Tax experts have called for proactive compliance and strategic adaptation as Nigeria’s evolving tax reforms reshape the country’s fiscal framework, warning that businesses and individuals must adjust quickly.
The experts spoke during separate presentations examining the implications of the tax reform laws signed in June 2025, describing the changes as a significant shift aimed at promoting transparency, expanding the tax base and aligning Nigeria’s revenue administration with global standards.
Partner and Head of Tax Regulatory and People Services at KPMG Africa, Adewale Ajayi, said the reforms represent a deliberate transition from revenue extraction toward economic growth, compliance efficiency and investment promotion.
He noted that businesses would face stricter compliance obligations, enhanced audit mechanisms and increased accountability for finance executives, urging organisations to strengthen internal controls, upgrade systems and align operational processes with the new legal provisions to avoid penalties and regulatory risks.
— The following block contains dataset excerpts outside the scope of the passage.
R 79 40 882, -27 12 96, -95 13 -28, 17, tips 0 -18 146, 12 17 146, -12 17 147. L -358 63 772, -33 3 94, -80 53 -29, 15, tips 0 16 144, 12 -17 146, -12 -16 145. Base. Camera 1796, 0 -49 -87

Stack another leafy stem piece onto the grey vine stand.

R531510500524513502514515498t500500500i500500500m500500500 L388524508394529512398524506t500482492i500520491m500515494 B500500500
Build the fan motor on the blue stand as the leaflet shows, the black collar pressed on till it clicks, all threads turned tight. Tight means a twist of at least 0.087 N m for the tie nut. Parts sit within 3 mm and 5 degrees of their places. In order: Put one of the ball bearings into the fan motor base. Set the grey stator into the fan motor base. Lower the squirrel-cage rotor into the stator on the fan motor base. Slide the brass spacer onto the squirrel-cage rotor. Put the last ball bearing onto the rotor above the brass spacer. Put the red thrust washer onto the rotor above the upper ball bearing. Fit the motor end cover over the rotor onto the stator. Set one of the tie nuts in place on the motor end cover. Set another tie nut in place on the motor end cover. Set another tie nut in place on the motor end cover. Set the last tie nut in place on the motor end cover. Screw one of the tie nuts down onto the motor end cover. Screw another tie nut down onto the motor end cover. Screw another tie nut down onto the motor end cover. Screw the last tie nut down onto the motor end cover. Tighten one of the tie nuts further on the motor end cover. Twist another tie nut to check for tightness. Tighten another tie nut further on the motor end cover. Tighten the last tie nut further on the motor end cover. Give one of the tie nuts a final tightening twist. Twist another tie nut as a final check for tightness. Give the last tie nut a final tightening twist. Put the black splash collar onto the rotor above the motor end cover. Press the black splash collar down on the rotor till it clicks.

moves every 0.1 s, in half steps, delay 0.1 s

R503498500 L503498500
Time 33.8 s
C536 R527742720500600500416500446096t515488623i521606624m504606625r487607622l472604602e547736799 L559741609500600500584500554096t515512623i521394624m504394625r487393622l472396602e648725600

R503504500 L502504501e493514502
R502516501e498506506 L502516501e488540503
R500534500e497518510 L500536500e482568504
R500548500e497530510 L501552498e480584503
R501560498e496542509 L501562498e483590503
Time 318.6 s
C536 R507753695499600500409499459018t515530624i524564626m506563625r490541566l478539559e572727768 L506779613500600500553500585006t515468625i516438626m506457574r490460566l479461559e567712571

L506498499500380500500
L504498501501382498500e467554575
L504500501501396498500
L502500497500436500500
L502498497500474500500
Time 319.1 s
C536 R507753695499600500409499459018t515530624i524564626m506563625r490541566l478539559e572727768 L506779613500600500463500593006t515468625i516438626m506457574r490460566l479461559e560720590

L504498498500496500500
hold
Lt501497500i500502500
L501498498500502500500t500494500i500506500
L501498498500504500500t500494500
Ajayi also noted changes affecting individuals, including revised personal income tax bands and expanded allowable deductions intended to improve fairness and compliance.
Similarly, Partner at Olaniwun Ajayi LP and Chairman of the Tax Appeals Tribunal, Lagos Panel 2, Olamide Obajimi, described the reforms as Nigeria’s most extensive tax overhaul in decades, with far-reaching implications for taxpayer obligations, compliance costs and business operations.
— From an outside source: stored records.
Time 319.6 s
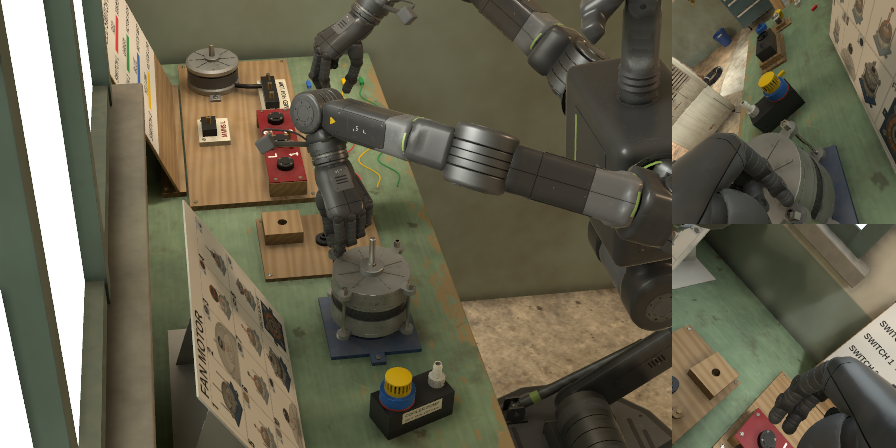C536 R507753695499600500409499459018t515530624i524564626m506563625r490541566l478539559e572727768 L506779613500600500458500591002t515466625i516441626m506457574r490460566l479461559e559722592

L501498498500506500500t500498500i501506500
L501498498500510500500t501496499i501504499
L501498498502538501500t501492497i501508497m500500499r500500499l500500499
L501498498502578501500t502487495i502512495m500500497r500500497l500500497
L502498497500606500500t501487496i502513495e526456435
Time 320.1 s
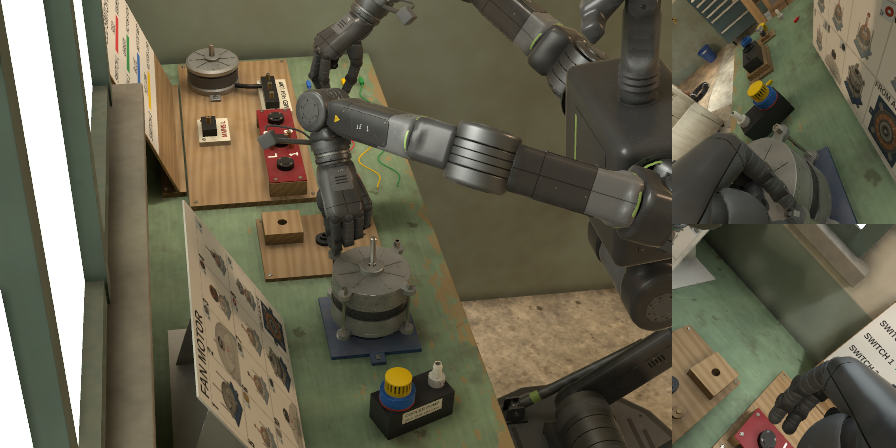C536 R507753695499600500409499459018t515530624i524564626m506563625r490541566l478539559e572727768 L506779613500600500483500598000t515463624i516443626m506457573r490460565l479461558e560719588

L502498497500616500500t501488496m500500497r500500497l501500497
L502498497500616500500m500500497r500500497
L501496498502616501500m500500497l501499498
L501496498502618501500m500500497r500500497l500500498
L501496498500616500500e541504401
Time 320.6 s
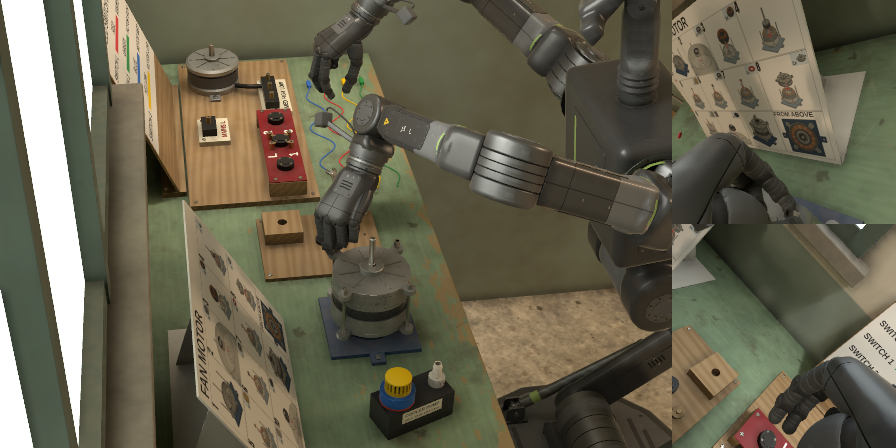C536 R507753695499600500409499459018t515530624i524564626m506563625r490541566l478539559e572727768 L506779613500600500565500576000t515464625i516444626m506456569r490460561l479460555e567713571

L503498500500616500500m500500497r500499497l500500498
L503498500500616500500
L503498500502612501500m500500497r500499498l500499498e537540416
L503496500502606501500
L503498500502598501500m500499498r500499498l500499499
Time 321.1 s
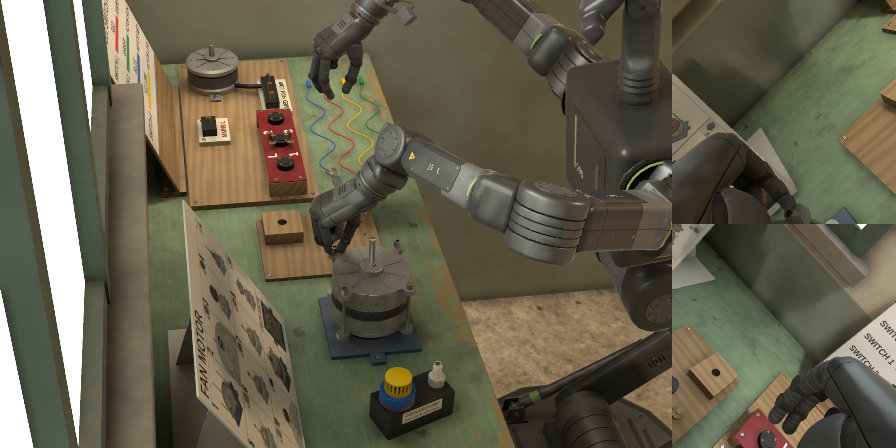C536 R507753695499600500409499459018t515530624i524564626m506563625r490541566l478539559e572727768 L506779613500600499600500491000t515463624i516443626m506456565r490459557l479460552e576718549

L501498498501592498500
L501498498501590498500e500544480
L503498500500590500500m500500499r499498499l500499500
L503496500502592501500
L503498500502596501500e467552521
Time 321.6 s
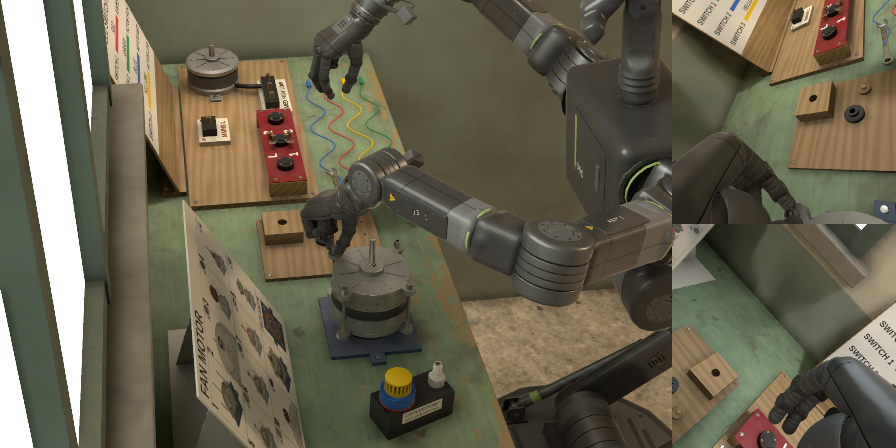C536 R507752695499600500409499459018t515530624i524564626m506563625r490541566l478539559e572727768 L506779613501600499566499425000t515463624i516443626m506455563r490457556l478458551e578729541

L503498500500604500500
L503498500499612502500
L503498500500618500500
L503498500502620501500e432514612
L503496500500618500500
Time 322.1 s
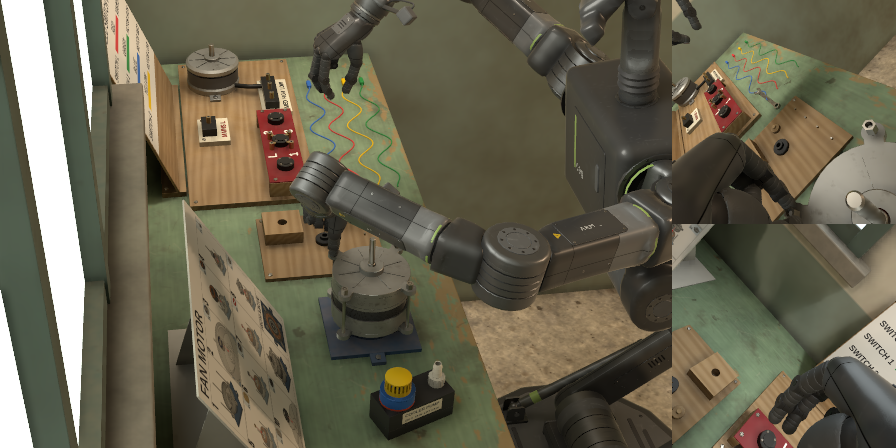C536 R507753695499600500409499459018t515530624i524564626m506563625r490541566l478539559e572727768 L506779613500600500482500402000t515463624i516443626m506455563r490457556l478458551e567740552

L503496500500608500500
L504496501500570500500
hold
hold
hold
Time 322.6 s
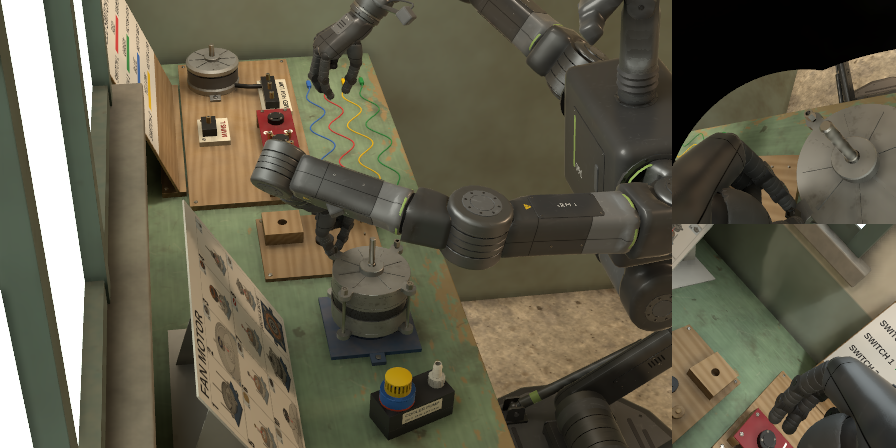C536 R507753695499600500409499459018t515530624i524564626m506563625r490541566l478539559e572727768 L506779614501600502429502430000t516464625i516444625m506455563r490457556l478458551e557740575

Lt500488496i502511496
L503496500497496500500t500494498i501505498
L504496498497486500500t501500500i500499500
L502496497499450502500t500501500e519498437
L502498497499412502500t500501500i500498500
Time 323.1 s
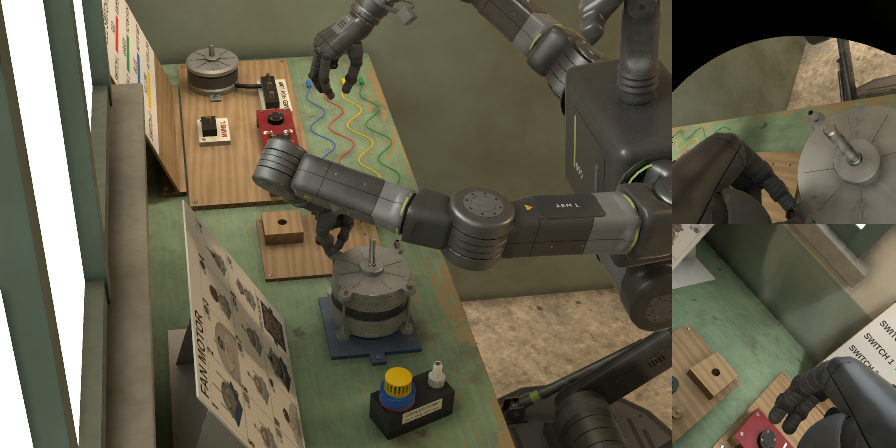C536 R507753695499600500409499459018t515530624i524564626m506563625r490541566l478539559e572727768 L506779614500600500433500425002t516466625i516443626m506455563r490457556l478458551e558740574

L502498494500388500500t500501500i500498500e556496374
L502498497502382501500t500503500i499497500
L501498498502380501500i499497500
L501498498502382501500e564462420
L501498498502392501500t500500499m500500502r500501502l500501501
He said the legislation establishes a consolidated fiscal framework and positions the Nigeria Revenue Service as the country’s primary federal tax authority while introducing institutional mechanisms to improve coordination among tax authorities and strengthen taxpayer protection.
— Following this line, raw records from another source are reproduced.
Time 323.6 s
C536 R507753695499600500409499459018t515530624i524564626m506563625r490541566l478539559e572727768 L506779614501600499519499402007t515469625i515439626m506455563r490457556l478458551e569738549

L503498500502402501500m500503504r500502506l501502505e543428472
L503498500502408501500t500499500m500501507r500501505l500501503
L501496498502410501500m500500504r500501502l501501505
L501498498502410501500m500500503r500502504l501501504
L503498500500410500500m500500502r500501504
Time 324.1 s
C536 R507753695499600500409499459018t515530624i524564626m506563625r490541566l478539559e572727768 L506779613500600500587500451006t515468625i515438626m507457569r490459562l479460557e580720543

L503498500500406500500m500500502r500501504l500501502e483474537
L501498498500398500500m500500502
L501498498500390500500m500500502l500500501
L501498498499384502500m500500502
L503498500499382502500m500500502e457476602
Obajimi explained that the Nigeria Tax Act introduces a uniform companies income tax rate of 30 per cent for all non-small companies, expands eligibility thresholds for small company exemptions and integrates capital gains into chargeable income.
He added that the reforms introduce a four per cent development levy, streamline capital allowance claims and tighten rules governing deductible expenses, requiring taxes linked to expenses to be settled before deductions can be claimed.
Associate Director, EY Tax Services, Joy Chijioke, also urged taxpayers and organisations to embrace proactive compliance, stressing that the technology-driven framework requires proper registration, accurate record-keeping, full income declaration and timely engagement with tax authorities.
She noted that the reforms, effective from January 2026, introduce stronger monitoring capabilities that make non-compliance easier to detect.
Chijioke advised organisations to strengthen internal governance structures, update accounting systems and invest in staff training to meet new compliance expectations, adding that early adaptation would determine how successfully businesses navigate Nigeria’s changing tax environment.
The experts agreed that while the reforms introduce stricter obligations, they also present opportunities for improved efficiency, stronger governance and enhanced investor confidence for organisations willing to align with the evolving tax landscape.